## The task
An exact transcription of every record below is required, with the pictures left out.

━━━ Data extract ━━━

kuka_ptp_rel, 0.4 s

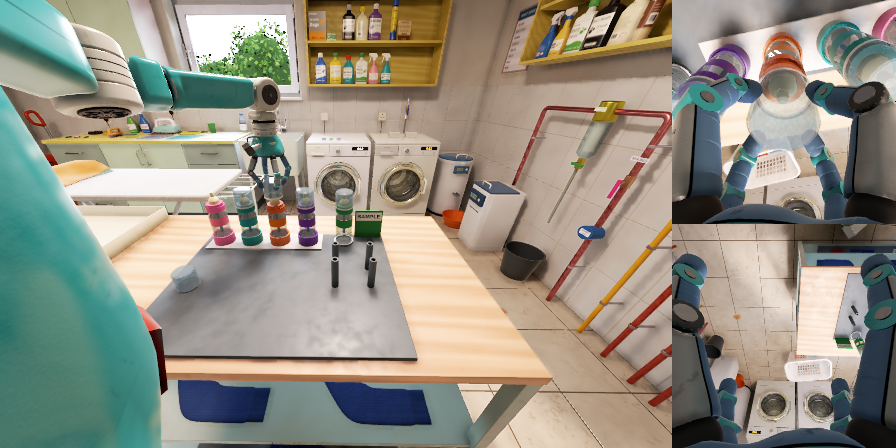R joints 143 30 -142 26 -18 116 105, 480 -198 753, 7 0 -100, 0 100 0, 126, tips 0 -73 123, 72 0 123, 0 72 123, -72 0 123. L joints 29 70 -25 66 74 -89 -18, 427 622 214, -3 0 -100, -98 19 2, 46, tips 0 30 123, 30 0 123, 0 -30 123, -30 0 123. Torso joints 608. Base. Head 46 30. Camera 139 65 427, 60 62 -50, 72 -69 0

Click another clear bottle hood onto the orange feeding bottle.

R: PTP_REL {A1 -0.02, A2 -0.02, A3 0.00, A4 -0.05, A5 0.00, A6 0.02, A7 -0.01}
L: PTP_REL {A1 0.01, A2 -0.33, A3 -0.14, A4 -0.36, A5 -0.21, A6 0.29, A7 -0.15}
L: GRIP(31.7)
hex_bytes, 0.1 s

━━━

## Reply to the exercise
kuka_ptp_rel, 0.4 s

R joints 143 30 -142 26 -18 116 105, 480 -198 753, 7 0 -100, 0 100 0, 126, tips 0 -73 123, 72 0 123, 0 72 123, -72 0 123. L joints 29 70 -25 66 74 -89 -18, 427 622 214, -3 0 -100, -98 19 2, 46, tips 0 30 123, 30 0 123, 0 -30 123, -30 0 123. Torso joints 608. Base. Head 46 30. Camera 139 65 427, 60 62 -50, 72 -69 0

Click another clear bottle hood onto the orange feeding bottle.

R: PTP_REL {A1 -0.02, A2 -0.02, A3 0.00, A4 -0.05, A5 0.00, A6 0.02, A7 -0.01}
L: PTP_REL {A1 0.01, A2 -0.33, A3 -0.14, A4 -0.36, A5 -0.21, A6 0.29, A7 -0.15}
L: GRIP(31.7)
hex_bytes, 0.1 s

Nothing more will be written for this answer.